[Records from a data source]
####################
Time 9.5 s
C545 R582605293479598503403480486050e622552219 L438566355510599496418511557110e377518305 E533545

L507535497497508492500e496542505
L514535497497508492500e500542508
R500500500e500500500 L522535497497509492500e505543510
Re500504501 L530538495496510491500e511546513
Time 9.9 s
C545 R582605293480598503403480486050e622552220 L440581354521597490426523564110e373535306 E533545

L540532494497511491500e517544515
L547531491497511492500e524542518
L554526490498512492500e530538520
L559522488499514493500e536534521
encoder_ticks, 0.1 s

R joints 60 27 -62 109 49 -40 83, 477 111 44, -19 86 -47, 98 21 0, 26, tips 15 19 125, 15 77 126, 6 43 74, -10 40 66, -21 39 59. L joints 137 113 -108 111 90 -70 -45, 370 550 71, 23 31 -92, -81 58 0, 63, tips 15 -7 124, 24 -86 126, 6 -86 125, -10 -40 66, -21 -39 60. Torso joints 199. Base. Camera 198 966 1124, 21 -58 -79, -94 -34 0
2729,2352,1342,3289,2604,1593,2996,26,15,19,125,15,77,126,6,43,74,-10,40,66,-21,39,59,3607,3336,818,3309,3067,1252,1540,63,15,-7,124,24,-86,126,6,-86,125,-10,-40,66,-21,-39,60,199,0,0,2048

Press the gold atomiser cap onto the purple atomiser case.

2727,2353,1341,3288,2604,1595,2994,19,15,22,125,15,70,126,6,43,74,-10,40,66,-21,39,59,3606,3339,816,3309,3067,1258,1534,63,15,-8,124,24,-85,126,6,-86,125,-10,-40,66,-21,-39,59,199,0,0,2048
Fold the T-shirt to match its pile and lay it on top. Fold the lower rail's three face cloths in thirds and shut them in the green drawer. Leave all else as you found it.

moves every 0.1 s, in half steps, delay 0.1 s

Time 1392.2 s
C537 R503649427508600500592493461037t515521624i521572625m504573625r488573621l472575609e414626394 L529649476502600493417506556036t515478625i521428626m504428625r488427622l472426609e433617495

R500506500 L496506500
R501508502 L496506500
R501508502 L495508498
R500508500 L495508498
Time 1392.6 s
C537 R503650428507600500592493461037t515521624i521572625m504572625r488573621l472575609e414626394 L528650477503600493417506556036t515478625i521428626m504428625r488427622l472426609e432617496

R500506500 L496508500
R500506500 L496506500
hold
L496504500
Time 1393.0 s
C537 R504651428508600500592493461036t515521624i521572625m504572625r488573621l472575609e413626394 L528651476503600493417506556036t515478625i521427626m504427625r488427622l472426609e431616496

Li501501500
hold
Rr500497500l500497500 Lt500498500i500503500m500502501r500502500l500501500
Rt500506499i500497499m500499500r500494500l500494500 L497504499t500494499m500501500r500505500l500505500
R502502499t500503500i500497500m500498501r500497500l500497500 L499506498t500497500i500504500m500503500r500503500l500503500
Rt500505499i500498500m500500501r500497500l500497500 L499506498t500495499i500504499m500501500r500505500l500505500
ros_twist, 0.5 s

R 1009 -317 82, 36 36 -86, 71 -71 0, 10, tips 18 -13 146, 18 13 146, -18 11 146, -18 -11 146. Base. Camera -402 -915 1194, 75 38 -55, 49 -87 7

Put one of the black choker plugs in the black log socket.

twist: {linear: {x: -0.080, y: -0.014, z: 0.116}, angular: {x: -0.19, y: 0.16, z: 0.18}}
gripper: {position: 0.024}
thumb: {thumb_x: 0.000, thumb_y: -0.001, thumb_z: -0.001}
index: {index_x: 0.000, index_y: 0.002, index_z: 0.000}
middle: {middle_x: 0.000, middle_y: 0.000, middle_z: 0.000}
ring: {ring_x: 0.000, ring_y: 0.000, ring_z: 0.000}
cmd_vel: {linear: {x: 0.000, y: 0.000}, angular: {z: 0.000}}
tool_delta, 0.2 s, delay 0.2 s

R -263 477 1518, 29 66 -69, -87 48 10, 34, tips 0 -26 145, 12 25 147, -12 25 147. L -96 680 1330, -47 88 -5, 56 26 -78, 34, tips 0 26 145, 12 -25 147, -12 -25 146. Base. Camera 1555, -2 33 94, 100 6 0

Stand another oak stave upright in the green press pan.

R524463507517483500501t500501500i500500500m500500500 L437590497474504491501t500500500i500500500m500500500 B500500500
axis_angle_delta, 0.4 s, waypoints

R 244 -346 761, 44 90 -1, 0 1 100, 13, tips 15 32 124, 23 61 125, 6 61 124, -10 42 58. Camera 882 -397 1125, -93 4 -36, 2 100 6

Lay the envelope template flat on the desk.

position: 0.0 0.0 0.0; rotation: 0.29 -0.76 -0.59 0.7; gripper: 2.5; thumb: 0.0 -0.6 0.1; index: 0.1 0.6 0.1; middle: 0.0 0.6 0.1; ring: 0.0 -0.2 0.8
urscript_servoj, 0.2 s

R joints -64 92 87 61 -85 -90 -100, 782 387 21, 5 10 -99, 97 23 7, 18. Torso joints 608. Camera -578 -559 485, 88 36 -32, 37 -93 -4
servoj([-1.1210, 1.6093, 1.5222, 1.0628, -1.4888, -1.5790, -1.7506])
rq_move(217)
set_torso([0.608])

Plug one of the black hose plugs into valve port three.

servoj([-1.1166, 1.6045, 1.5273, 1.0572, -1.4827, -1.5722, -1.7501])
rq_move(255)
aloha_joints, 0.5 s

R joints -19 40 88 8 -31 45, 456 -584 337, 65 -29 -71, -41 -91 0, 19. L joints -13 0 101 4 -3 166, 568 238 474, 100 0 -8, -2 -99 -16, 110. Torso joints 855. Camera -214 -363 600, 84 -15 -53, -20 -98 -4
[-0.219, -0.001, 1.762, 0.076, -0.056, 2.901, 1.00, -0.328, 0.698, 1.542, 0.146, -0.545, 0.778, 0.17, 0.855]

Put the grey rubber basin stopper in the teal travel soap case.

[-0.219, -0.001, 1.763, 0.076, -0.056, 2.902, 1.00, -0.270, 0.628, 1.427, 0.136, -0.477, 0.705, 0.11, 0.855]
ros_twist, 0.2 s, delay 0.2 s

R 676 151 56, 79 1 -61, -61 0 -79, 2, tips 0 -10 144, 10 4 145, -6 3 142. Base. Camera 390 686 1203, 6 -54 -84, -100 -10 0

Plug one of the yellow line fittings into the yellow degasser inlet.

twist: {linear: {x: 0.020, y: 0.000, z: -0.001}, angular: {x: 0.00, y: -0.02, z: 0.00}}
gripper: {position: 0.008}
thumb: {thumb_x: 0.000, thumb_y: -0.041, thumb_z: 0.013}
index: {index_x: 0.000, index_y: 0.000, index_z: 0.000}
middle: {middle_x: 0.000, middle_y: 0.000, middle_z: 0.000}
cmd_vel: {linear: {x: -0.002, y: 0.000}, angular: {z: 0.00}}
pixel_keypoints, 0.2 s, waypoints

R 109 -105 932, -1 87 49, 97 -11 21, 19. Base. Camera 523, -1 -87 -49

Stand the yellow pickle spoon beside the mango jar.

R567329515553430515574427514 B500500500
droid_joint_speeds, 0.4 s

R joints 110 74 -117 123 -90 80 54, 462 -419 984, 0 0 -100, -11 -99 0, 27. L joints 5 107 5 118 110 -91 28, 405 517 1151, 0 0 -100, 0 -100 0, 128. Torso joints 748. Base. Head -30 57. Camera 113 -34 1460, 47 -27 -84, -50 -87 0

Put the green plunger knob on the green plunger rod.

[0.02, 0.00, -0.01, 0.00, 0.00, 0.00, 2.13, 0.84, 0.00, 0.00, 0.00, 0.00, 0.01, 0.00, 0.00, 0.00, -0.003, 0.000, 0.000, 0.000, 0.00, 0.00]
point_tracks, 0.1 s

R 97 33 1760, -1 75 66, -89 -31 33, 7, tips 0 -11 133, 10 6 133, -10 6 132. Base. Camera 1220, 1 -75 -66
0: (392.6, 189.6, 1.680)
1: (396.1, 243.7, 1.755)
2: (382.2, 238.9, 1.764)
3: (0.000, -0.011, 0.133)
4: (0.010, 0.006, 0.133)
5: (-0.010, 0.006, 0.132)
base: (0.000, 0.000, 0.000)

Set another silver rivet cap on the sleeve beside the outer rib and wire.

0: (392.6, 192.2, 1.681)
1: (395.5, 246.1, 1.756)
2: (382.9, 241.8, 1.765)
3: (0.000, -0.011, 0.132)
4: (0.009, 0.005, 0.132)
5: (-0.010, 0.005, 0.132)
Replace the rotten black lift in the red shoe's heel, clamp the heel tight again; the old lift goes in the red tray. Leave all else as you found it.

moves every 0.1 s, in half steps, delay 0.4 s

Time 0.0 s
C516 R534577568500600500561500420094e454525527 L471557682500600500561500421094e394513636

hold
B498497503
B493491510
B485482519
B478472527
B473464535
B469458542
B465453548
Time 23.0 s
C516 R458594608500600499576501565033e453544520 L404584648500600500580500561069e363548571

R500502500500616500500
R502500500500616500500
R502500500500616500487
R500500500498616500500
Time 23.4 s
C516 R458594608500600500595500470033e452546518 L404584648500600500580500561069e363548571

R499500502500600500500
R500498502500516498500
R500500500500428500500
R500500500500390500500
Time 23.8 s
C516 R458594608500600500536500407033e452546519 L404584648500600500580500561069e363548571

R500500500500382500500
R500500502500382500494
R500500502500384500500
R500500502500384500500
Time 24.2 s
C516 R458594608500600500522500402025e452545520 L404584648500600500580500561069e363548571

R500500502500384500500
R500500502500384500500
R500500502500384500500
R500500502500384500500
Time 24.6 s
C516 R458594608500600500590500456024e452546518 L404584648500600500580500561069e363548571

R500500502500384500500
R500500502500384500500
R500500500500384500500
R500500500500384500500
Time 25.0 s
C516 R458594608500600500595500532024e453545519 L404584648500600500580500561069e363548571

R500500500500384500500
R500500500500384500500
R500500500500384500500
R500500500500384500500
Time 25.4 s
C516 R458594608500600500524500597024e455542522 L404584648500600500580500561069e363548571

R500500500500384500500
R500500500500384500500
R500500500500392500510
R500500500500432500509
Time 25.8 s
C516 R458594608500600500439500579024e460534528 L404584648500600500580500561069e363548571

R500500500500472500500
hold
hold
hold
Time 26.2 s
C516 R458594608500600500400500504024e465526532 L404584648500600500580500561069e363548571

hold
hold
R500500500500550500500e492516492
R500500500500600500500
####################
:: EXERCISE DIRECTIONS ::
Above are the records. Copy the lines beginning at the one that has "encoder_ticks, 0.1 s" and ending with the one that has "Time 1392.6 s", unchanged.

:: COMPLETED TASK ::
encoder_ticks, 0.1 s

R joints 60 27 -62 109 49 -40 83, 477 111 44, -19 86 -47, 98 21 0, 26, tips 15 19 125, 15 77 126, 6 43 74, -10 40 66, -21 39 59. L joints 137 113 -108 111 90 -70 -45, 370 550 71, 23 31 -92, -81 58 0, 63, tips 15 -7 124, 24 -86 126, 6 -86 125, -10 -40 66, -21 -39 60. Torso joints 199. Base. Camera 198 966 1124, 21 -58 -79, -94 -34 0
2729,2352,1342,3289,2604,1593,2996,26,15,19,125,15,77,126,6,43,74,-10,40,66,-21,39,59,3607,3336,818,3309,3067,1252,1540,63,15,-7,124,24,-86,126,6,-86,125,-10,-40,66,-21,-39,60,199,0,0,2048

Press the gold atomiser cap onto the purple atomiser case.

2727,2353,1341,3288,2604,1595,2994,19,15,22,125,15,70,126,6,43,74,-10,40,66,-21,39,59,3606,3339,816,3309,3067,1258,1534,63,15,-8,124,24,-85,126,6,-86,125,-10,-40,66,-21,-39,59,199,0,0,2048
Fold the T-shirt to match its pile and lay it on top. Fold the lower rail's three face cloths in thirds and shut them in the green drawer. Leave all else as you found it.

moves every 0.1 s, in half steps, delay 0.1 s

Time 1392.2 s
C537 R503649427508600500592493461037t515521624i521572625m504573625r488573621l472575609e414626394 L529649476502600493417506556036t515478625i521428626m504428625r488427622l472426609e433617495

R500506500 L496506500
R501508502 L496506500
R501508502 L495508498
R500508500 L495508498
Time 1392.6 s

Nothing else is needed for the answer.